During a network disconnect, the Kubernetes control plane cannot communicate with the AWS Region. If a node becomes unreachable, the default Kubernetes behavior is to evict pods after a timeout period. You can tune this behavior using tolerations and `tolerationSeconds` on your pod specifications to control how quickly pods are rescheduled during partitions. For detailed guidance and examples, see https://docs.aws.amazon.com/eks/latest/best-practices/hybrid-nodes-network-disconnection-best-practices.html\#*tune\_kubernetes\_pod\_failover\_behavior[Tune Kubernetes pod failover behavior] in the \_Amazon EKS Best Practices Guide*.

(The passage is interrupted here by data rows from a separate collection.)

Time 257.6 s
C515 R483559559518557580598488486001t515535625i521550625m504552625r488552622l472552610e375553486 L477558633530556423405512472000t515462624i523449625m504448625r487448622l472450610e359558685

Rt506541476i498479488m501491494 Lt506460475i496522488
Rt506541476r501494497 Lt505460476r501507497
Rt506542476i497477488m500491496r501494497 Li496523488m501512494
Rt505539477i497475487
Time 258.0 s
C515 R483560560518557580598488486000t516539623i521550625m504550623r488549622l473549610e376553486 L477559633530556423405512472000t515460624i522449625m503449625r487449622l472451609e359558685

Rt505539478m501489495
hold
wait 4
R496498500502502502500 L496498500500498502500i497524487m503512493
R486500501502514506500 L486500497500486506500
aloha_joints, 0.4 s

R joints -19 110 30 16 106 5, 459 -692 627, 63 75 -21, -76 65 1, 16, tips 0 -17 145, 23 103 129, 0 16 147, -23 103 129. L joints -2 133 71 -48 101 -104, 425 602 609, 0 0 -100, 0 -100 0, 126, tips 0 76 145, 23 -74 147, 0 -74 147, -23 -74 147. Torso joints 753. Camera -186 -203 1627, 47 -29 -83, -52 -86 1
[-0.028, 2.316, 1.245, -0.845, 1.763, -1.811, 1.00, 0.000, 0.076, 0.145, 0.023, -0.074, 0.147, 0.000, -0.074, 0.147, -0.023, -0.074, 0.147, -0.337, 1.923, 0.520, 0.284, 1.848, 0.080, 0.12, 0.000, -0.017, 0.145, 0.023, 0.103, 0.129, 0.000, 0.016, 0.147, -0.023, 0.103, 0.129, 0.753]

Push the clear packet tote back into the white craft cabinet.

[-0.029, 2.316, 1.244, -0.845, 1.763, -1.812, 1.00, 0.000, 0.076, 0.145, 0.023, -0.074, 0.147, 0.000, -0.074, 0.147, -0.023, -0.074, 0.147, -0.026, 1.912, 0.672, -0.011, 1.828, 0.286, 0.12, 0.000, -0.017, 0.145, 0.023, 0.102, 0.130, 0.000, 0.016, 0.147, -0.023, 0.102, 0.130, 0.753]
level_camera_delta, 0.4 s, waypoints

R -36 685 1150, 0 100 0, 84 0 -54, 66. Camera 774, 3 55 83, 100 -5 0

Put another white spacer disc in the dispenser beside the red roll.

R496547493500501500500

## Simulate a network disconnect
<a name="eks-outposts-instance-store-network-disconnects-simulate"></a>

Before you go into production with your local cluster, simulate a disconnect to verify that you can access your cluster when it’s in a disconnected state.

1. Apply firewall rules on the networking devices that connect your Outpost to the AWS Region. This disconnects the service link of the Outpost.

1. Test the connection to your local cluster using the x.509 certificate you created:

   ```
   kubectl --kubeconfig admin.kubeconfig get nodes
   ```

**Note**  
If you have services already in production on your Outpost, do not simulate a disconnect. Disconnecting the service link affects all services running on the Outpost.